Per questi motivi, lo scorso 8 maggio, un gruppo di fotoreporter romani scriveva al direttore di Repubblica, Ezio Mauro, una accorata lettera di protesta in difesa della professione e con l’obiettivo di evidenziare aspetti non propriamente “deontologici” nel lancio della piattaforma “Reporter”.

 

“…Il problema, direttore, è proprio “la svista”, la dimenticanza, il non avere pensato che quello che voi proponete come qualcosa a metà tra il gioco e il talent show, c’è chi lo fa ogni giorno, a volte da molto prima dell’alba fino a molto dopo il tramonto, e che non lo fa per essere giudicato da un big (per continuare con il linguaggio dei talent) e nemmeno per vedere il proprio nome su un giornale, ma per pagare un affitto, per pagarsi il cibo… insomma per vivere e, soprattutto… per informare…”

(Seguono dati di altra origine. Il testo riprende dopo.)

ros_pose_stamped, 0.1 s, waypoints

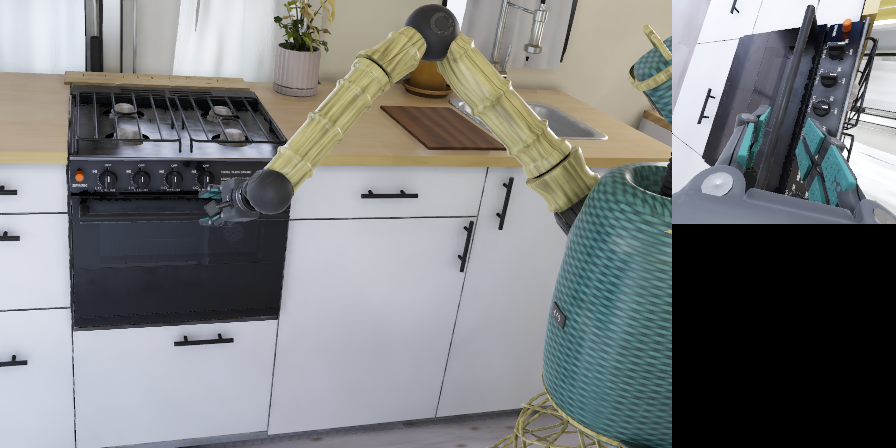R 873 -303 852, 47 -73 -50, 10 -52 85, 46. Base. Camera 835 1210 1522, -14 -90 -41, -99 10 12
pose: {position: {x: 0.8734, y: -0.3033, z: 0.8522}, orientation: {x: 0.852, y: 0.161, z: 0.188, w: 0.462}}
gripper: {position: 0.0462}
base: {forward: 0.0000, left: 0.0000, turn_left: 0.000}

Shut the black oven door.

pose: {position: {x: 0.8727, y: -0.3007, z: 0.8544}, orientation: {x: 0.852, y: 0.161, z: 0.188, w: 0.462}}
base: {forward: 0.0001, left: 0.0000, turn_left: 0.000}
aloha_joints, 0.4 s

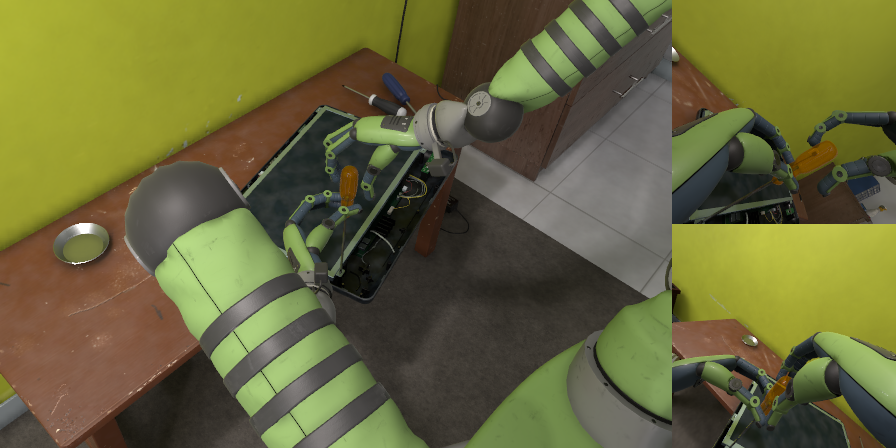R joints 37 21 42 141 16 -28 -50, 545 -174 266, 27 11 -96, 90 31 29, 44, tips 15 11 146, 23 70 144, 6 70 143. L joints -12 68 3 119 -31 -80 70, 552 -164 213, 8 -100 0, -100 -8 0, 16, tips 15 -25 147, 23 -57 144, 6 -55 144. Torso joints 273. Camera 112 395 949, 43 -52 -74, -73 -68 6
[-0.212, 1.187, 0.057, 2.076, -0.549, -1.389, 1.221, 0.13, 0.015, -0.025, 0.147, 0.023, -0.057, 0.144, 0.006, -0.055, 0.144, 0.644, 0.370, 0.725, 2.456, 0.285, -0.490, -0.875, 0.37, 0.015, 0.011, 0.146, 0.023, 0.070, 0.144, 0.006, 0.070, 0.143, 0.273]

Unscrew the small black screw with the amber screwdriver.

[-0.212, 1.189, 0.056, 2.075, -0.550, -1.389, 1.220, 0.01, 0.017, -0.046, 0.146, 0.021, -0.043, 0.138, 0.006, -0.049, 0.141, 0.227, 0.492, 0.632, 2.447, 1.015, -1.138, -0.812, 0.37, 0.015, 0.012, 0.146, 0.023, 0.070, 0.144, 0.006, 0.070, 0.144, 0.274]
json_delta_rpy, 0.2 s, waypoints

La lettera veniva poi rilanciata in rete, qualche giorno dopo, dal collettivo dei giornalisti precari romani #erroridistampa.

 

D’altra parte piattaforme di “content sharing” esistono in tutto il mondo dal YouTube alla nostrana YouReporter e l’utilizzo di contenuti “user generated” è divenuta prassi comune per tutti i media, a cominciare da quelli cosiddetti “mainstream”. Ma le infrastrutture della partecipazione sono anche da considerare i pilastri della democrazia del web. È necessario preservarne integrità e neutralità, onde non deprivare la rete della sua autonomia e del coinvolgimento spontaneo ed autentico del pubblico.

 

Quali sono le interazioni, le contaminazioni e le sinergie tra le informazioni “partecipate” condivise su tali piattaforme ed i media mainstream? Sono solo contenitori di immagini, video ed informazioni a cui attingere o contribuiscono a formare un flusso informativo dal basso? Quale il confine tra informazione partecipata e informazione professionista? Come preservare la qualità e la professionalità nel mondo dell’informazione nostrano?

 

A queste domande tenteremo di rispondere a Firenze il 4 luglio prossimo nel corso della tavola rotonda: Open journalism e partecipazione: le nuove frontiere del giornalismo digitale nel contesto italiano, che coordinerò ed a cui interverranno:

  • Cristiana Raffa – collettivo #erroridistampa – giornalisti precari romani
  • Pier Luca Santoro – marketing & media consultant
  • Guido Scorza – avvocato, esperto problematiche rete
  • Yara Nardi – gruppo fotoreporter romani
  • Angelo Cimarosti – You Reporter
  • Roberto Natale – FNSI
  • Mario Tedeschini Lalli– Kataweb – Gruppo editoriale L’Espresso (in attesa conferma)
  • Antonio Rossano – Libertà di Stampa Diritto all’Informazione

 

La tavola rotonda si svolge nell’ambito di Dig.IT, il primo convegno nazionale interamente dedicato al le tematiche del giornalismo on line, organizzato dall’Associazione Stampa Toscana in collaborazione con il sito di informazione Lsdi, il gruppo di lavoro sul giornalismo digitale Digiti e con il patrocinio della Regione Toscana, della Provincia di Firenze e dell’Università degli Studi di Firenze, che si svolgerà il 4 e il 5 luglio prossimi nel capoluogo toscano presso l’Auditorium di Santa Apollonia.

 

Nel corso della due giorni si affronteranno oltre quelli sopra descritti, argomenti di stretta attualità non solo per i professionisti dell’informazione ma per chiunque utilizzi anche non professionalmente la rete. L’ obbiettivo è fare il punto sulla situazione dell’ editoria e del giornalismo digitale in Italia analizzando le principali esperienze che hanno segnato gli ultimi 15 anni di storia editoriale del paese e chiamando a confrontarsi i vari protagonisti di questo mondo, sia sul piano istituzionale che su quello del movimento reale.